Elle regardait toujours fuir la carriole.

— Nous autres, nous nous en fichons, ça ne nous rendra ni plus gras ni plus maigres… Seulement, il y a Buteau. Ma sœur pense qu’il l’épousera peut-être, quand il aura sa part.

Jean se mit à rire.

— Ce sacré Buteau, nous étions camarades… Ah ! ça ne lui coûte guère, de mentir aux filles ! Il lui en faut quand même, il les prend à coups de poing, lorsqu’elles ne veulent pas par gentillesse.

— Bien sûr que c’est un cochon ! déclara Françoise d’un air convaincu. On ne fait pas à une cousine la cochonnerie de la planter là, le ventre gros.

Mais, brusquement, saisie de colère :

— Attends, la Coliche ! je vas te faire danser !… La voilà qui recommence, elle est enragée, cette bête, quand ça la tient !

D’une violente secousse, elle avait ramené la vache. À cet endroit, le chemin quittait le bord du plateau. La carriole disparut, tandis que tous deux continuèrent de marcher en plaine, n’ayant plus en face, à droite et à gauche, que le déroulement sans fin des cultures.
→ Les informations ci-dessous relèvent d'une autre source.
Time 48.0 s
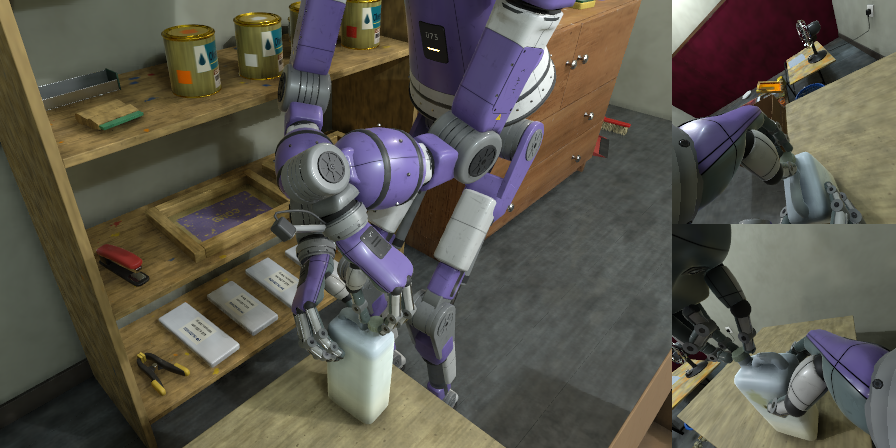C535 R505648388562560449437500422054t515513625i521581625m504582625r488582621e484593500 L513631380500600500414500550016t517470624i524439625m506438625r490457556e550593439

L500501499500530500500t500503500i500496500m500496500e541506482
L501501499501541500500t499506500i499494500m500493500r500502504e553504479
Entre les labours et les prairies artificielles, le sentier s’en allait à plat, sans un buisson, aboutissant à la ferme, qu’on aurait cru pouvoir toucher de la main, et qui reculait, sous le ciel de cendre. Ils étaient retombés dans leur silence, ils n’ouvrirent plus la bouche, comme envahis par la gravité réfléchie de cette Beauce, si triste et si féconde.

Lorsqu’ils arrivèrent, la grande cour carrée de la Borderie, fermée de trois côtés par les bâtiments des étables, des bergeries et des granges, était déserte. Mais, tout de suite, sur le seuil de la cuisine, parut une jeune femme, petite, l’air effronté et joli.